This paper investigates the composition of Bernstein–Durrmeyer operators and Szász–Mirakjan–Durrmeyer operators, focusing on the structure and properties of the associated kernel functions. In the case of the Bernstein–Durrmeyer operators, we establish new identities for the kernel arising from the composition of two and three operators. Like the well-known representation in terms of Legendre polynomials, they show the commutativity of these operators naturally. While this Legendre representation contains all possible products

p_{k, i} (x) p_{k, j} (y), 0 \leq i, j \leq k \leq n

, of Bernstein basis polynomials, the new representation has the beautiful property to contain only products

p_{k, ℓ} (x) p_{k, ℓ} (y), 0 \leq ℓ \leq k \leq n

, where n is the smallest degree of the Bernstein–Durrmeyer polynomials involved.
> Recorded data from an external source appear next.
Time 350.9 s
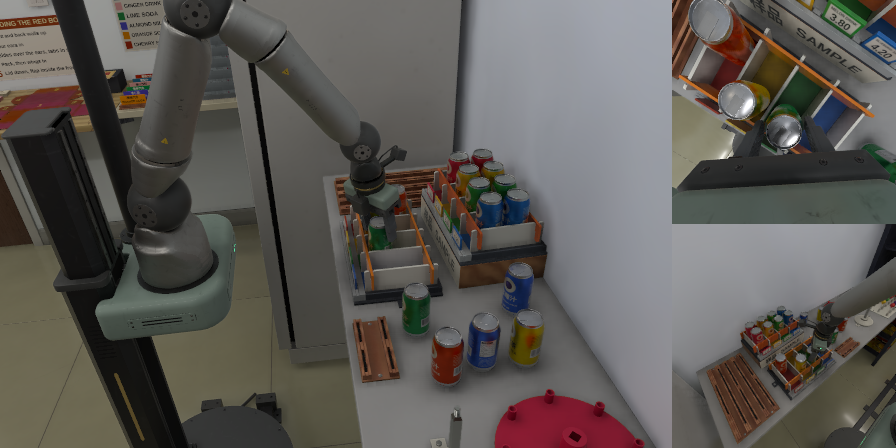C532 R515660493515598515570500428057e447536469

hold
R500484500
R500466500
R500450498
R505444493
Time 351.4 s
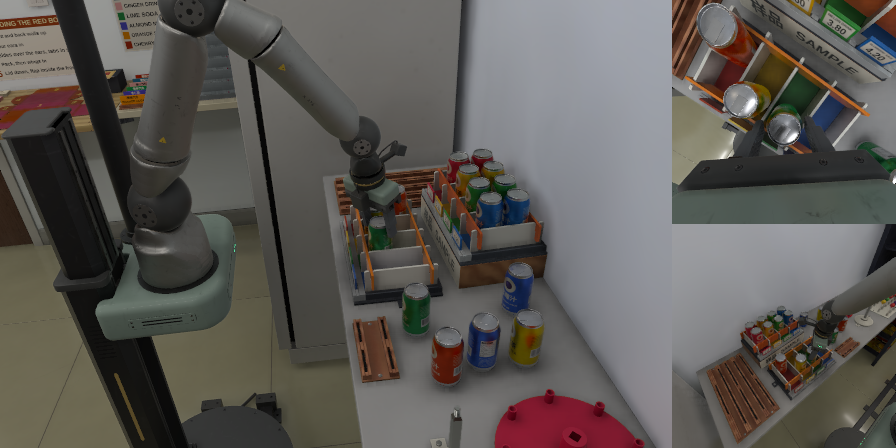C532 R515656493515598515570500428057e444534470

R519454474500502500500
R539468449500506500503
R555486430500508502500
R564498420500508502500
This fact immediately implies that the composition can be written as a linear combination of the operators themselves. Building on the eigenstructure of the Bernstein–Durrmeyer operator

M_{n}

, we obtain a representation of its r-th iterate as a linear combination of the operators

M_{k}

, for

k = 0, 1, \dots, n

. We also address the composition of Szász–Mirakjan–Durrmeyer operators and revisit a known result giving an elementary proof.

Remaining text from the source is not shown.